Ricky drops his stuff and shrugs off his backpack.
“Haven’t made it official yet, but yeah. I guess so,” he mumbles. It bothers him that the news has apparently already spread, like they were all just waiting for him to drop out.
“That sucks. Having you there kinda gave us all street cred,” Gina says with a sigh. Ricky almost balks at that. Whatever he was expecting her to say, it wasn’t that. She continues, “I mean, you’re not a drama geek. You’ve never sang outside your shower—”
“Did Miss Jenn send you here?” Ricky cuts in, because there’s no way someone like Gina actually cares about him being in the play, and he can’t figure out where this is meant to be going.
“Please,” Gina snorts. “I think I scare her.”
“You are a little scary,” Ricky says, shirking his jacket. She’s a sophomore, and yet she has all the confidence of a senior and, from what little he’s seen, the talent to back it up. The rest of the drama club seems to think so, which is maybe why they all kind of avoid her.
“Gotta be, dude, I’m a transfer student. You either eat, or get eaten,” Gina levels with him. Ricky wouldn’t know, never having been in that position. “That’s why I was stoked when she cast you.”
Ricky looks up at that. Stoked? He could believe that she wasn’t as offended by his casting as everyone else, but ‘stoked’ feels like a stretch.
“Outsiders keep everyone on their toes,” she states matter-of-factly. Then, her voice softens. “I mean it. You kept us real,” she says with a kind smile. Ricky is a skeptic by nature, but something inside him desperately wants to believe her, to believe that he has something to offer. He shoves it down.
“Probably better to have someone up there who can actually keep time.” He grabs his board and helmet. “That five and six stuff?”
Gina actually laughs, lowering herself down to the step again.
“You don’t need Carlos to tell you how to move. He bites other people’s styles.” She pauses, looks him up and down and smirks. “You have your own.”
Warmth starts to creep up Ricky’s neck and he turns away before she can see the pink in his cheeks, putting his helmet on and continuing his descent, determinedly not looking back.
The idea is laughable to Ricky—that he could actually bring something to the play. He’s a skater, not a theater person, and clearly that’s the way things should stay, Gina’s theory of outsiders be damned.
And yet, ridiculous as they are, her words don’t leave his head as he skates. What if it could be true? What if he could actually find a way to make this work—learn the steps, hit the counts, play the role somehow? He’d probably have to stay up all night practicing to get even a fraction of the dance down, but what if he did just that? What if he could prove to Nini that he wouldn’t quit on this, so she’d realize he wouldn’t quit on them?

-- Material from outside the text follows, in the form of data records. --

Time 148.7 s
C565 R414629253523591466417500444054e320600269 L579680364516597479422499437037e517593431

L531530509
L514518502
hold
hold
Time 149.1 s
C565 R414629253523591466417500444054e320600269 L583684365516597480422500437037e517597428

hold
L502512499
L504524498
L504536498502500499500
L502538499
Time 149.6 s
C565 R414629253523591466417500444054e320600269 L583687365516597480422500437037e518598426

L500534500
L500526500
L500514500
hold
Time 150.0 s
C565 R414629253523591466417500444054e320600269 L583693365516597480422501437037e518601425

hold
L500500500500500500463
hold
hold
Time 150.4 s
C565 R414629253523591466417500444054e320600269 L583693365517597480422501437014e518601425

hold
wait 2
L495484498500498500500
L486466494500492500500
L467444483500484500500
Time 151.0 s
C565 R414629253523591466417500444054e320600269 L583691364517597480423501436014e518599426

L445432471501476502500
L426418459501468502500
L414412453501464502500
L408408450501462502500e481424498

What if he could actually matter?
When Ricky gets home that night, he plants himself in front of the TV and puts on HSM, skipping straight to the last dance sequence. It takes several hours of tripping over his feet and accidentally hitting himself, but eventually the moves finally start to stick. And when his dad joins him in the living room, even getting up to try it out himself, the both of them cracking up, it feels like things might actually get to the point of being okay.

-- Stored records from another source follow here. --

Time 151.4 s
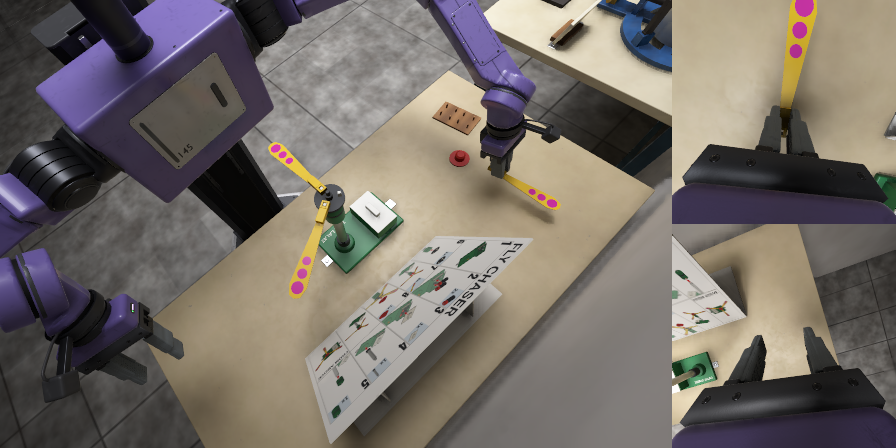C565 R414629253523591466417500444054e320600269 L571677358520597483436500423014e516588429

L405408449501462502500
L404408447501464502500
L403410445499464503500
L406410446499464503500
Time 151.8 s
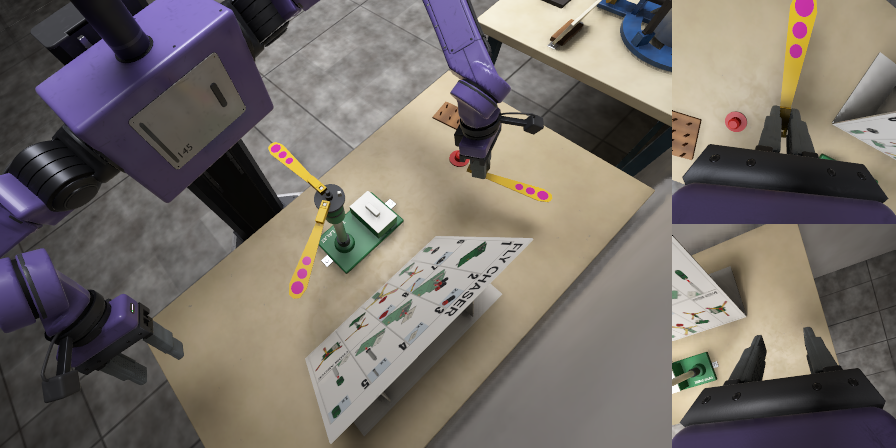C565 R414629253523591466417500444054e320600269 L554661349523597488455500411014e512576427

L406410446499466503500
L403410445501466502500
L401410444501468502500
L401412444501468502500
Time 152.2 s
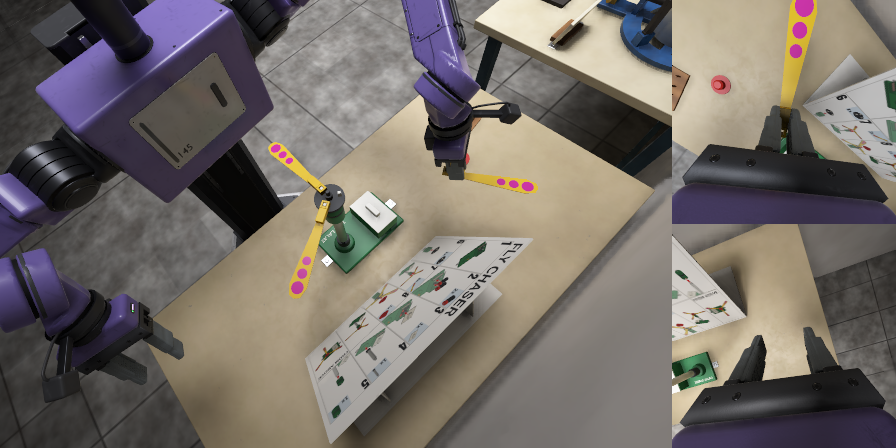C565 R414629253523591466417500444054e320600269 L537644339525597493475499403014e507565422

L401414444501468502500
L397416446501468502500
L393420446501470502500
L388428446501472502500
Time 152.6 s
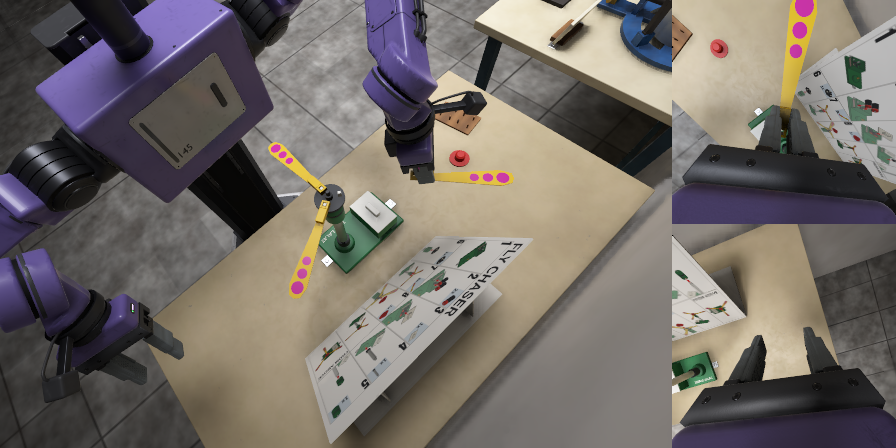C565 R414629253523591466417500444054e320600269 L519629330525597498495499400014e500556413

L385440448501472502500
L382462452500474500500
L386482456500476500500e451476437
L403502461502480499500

(Ricky showcases his brand new, Carlos-approved moves at rehearsal the next day, and although nobody is wowed by the level of skill he’s displaying, he still feels pretty good.
“I don’t know what made you change your mind, but I am so glad you didn’t quit,” Carlos says to him. Ricky glances past him, over his shoulder. His eyes find Gina, already looking at him. The corners of her lips quirk slightly. He looks back to Carlos.